OPINION:
The news that several foreign governments, including Saudi Arabia, gave millions to the Clinton Foundation, including donations while Hillary Clinton was secretary of state, has riled up Republicans. But if congressional Republicans want to hold hearings, they shouldn’t limit the subject to Hillaryland. Foreign money isn’t exclusive to the Clintons, and it may be coming into more serious play in influencing U.S. energy policy.
The Environmental Policy Alliance, an organization I helped create, released a report in January highlighting a pathway for Russian money to fund the U.S. environmental movement through a Bermuda law firm. The firm houses a company called Klein Ltd., which gave more than $20 million to the San Francisco-based Sea Change Foundation in 2011 and 2012. Sea Change, in turn, gave money to environmental groups, including the Sierra Club and the Natural Resources Defense Council. The Bermuda law firm also has ties to a number of Russian energy interests and a Russian money-laundering case. Because money exchanged hands so frequently and was passed through different organizations, it was difficult to track — which is, of course, the point of setting up dummy offshore corporations.
The amount of money that has been, and could be, going from foreign interests to influence the energy debate should concern everyone. In November, The New York Times reported that Russian money was suspected to be funding anti-fracking protests in Romania. The 2012 film “Promised Land,” which stars Matt Damon and paints natural gas executives in a bad light, was financed in part by the royal family of the oil-rich United Arab Emirates.
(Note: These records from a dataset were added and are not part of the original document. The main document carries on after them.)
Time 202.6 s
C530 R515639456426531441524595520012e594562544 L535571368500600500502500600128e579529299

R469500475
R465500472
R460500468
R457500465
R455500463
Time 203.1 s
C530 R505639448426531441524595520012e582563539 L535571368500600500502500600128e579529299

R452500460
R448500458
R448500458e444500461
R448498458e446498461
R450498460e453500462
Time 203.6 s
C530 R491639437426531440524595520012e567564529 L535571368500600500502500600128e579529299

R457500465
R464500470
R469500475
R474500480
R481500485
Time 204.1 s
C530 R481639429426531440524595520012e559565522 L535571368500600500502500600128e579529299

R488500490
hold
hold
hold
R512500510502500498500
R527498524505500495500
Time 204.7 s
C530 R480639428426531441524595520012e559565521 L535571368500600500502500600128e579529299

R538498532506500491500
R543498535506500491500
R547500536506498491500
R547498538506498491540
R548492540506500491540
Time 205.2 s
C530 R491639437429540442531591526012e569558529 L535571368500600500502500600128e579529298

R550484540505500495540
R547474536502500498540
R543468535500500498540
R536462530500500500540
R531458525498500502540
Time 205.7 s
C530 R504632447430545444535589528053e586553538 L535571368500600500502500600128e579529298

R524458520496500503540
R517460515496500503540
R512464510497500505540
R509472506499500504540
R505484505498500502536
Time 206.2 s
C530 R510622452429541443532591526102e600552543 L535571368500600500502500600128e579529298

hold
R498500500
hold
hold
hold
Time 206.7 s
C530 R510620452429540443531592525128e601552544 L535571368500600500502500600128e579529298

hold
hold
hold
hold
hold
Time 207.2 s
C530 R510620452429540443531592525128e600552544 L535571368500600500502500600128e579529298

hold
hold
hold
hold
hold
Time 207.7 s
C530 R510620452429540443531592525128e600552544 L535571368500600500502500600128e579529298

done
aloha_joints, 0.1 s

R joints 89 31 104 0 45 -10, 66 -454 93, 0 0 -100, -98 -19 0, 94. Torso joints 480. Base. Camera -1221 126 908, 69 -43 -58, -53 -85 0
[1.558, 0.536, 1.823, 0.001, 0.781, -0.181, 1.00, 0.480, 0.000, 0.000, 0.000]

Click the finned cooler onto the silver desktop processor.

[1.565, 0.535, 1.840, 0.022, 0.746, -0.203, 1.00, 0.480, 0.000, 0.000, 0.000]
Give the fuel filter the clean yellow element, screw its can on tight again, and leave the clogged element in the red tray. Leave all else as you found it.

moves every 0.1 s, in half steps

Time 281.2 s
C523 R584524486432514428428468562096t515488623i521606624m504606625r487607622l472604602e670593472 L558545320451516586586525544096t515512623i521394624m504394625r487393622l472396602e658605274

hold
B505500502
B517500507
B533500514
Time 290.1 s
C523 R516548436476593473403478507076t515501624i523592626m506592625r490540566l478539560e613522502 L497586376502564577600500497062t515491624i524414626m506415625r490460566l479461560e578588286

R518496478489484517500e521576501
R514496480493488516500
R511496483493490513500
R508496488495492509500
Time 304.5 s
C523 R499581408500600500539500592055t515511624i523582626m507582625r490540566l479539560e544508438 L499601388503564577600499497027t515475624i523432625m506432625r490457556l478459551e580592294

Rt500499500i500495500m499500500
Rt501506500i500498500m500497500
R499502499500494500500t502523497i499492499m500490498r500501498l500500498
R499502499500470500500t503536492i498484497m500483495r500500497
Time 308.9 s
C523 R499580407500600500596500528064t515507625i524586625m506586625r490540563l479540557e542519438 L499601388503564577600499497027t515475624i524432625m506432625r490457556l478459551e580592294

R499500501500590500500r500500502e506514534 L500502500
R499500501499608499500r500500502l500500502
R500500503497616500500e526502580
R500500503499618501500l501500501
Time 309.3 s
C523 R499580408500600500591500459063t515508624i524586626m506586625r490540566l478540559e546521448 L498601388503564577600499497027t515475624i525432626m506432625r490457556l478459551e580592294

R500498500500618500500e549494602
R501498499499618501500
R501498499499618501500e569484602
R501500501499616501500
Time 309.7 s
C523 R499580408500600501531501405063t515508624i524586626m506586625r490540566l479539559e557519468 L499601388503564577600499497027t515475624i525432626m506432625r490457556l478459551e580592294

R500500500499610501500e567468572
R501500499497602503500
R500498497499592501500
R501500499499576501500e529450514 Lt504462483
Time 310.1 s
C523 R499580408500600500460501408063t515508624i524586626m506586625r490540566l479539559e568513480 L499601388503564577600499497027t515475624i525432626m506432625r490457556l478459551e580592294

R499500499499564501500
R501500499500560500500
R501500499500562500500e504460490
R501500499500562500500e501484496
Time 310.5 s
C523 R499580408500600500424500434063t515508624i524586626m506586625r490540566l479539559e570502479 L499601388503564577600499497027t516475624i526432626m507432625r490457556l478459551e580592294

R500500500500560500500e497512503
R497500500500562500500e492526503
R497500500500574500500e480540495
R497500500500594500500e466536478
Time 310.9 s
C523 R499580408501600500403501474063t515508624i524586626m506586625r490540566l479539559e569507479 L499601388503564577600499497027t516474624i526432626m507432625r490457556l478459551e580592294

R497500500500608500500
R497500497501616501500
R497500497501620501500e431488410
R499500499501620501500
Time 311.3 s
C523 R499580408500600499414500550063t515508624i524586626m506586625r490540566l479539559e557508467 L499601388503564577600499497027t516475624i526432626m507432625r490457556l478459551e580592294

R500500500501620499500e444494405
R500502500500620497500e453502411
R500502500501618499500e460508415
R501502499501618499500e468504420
Foreign oilmen have an interest in seeing their competitors in the United States and elsewhere maligned and marginalized. The economic rational is obvious. By constraining America’s (or Europe’s) ability to become more energy independent, they increase revenue from their own energy industries to help fund their regimes. As The Economist reported, governments such as Russia and Iran rely on a certain oil price to break even on their budgets — the last thing they want is an abundance of supply from America.
It’s an issue that has major economic implications, and impacts America’s foreign policy decisions as well. It’s difficult for the West to take a hard line with Middle East countries or Russia while dependent on their oil.
But it’s not only economic opportunism and geopolitical interests that may be driving foreign money into the U.S. environmental movement. Ideological activism by wealthy foreigners is another gravitational force. Consider the Wyss Foundation, founded and funded by Swiss billionaire Hansjorg Wyss. The foundation has been an active player in the radical environmental movement since its founding in 1998, doling out money to groups, including the Sierra Club and Earthjustice.
The foundation’s goal, in short, is to lock away millions of acres of land from energy development. It has assets exceeding $2 billion. By channeling tens of millions of dollars to organizations like the Nature Conservancy, the Trust For Public Lands, the Conservation Lands Foundation and the National Conservation System Foundation, Mr. Wyss and his foreign money take American lands out of productive use and turn them into wilderness. This hurts America’s energy independence by putting our natural resources off-limits.
Mr. Wyss hired Bill Clinton’s former Chief of Staff John Podesta as a “consultant” in 2013, while also giving Mr. Podesta’s Center for American Progress $4.1 million. Last year, after Mr. Podesta had joined the White House team, he announced that the Obama administration was seeking to ban the development of 12 million acres of land in Alaska from oil drilling.
Mr. Podesta has now joined Hillary’s campaign, so you might expect the foreign money spigot to remain open and environmentalists to continue to exert undue influence.
For environmentalists, as with the Clintons, it seems anybody’s money is “green,” regardless of the damage it could have on the United States.
• Richard Berman is president of Berman and Co., a Washington public affairs firm.